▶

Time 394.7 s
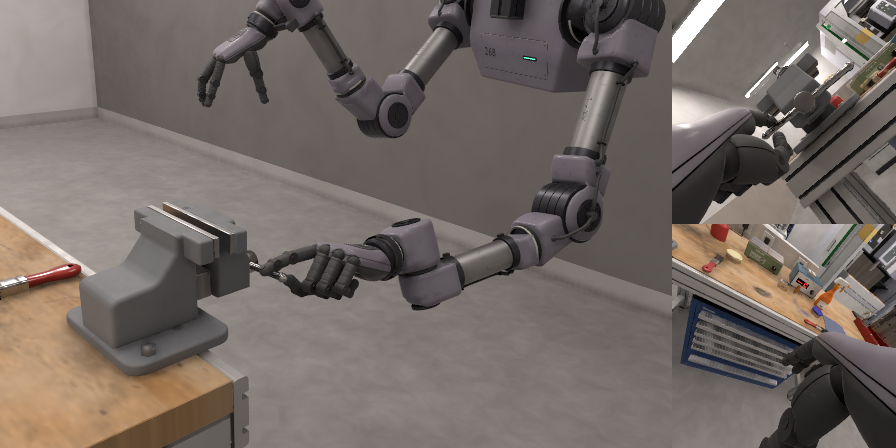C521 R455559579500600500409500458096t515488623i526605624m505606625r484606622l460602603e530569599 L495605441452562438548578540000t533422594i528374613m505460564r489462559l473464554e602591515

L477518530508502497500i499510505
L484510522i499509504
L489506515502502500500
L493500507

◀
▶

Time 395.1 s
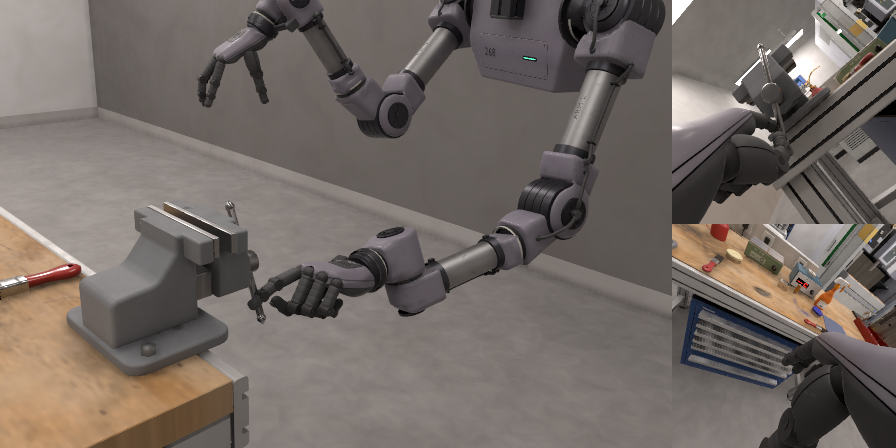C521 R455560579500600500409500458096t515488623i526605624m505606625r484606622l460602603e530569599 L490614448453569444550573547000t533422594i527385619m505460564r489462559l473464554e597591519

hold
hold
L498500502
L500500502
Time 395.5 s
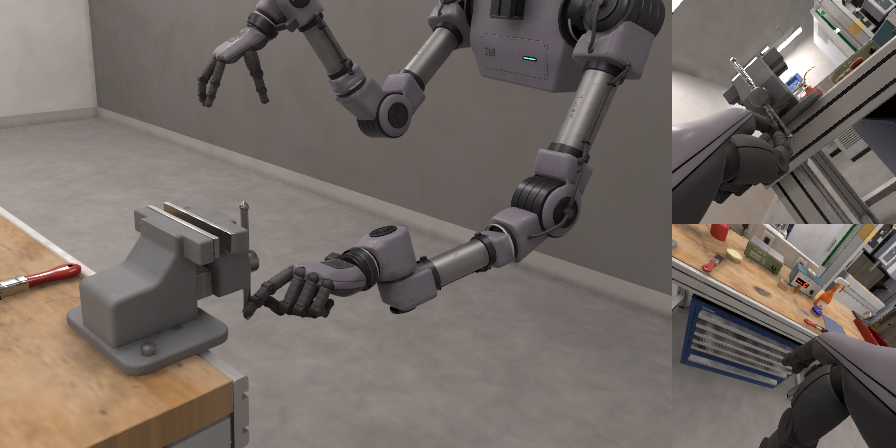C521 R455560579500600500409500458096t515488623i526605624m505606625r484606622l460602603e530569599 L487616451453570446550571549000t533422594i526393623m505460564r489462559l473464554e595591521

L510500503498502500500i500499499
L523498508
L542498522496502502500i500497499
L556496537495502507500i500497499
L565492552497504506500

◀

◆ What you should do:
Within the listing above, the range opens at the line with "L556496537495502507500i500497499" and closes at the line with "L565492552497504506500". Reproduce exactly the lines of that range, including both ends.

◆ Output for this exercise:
L556496537495502507500i500497499
L565492552497504506500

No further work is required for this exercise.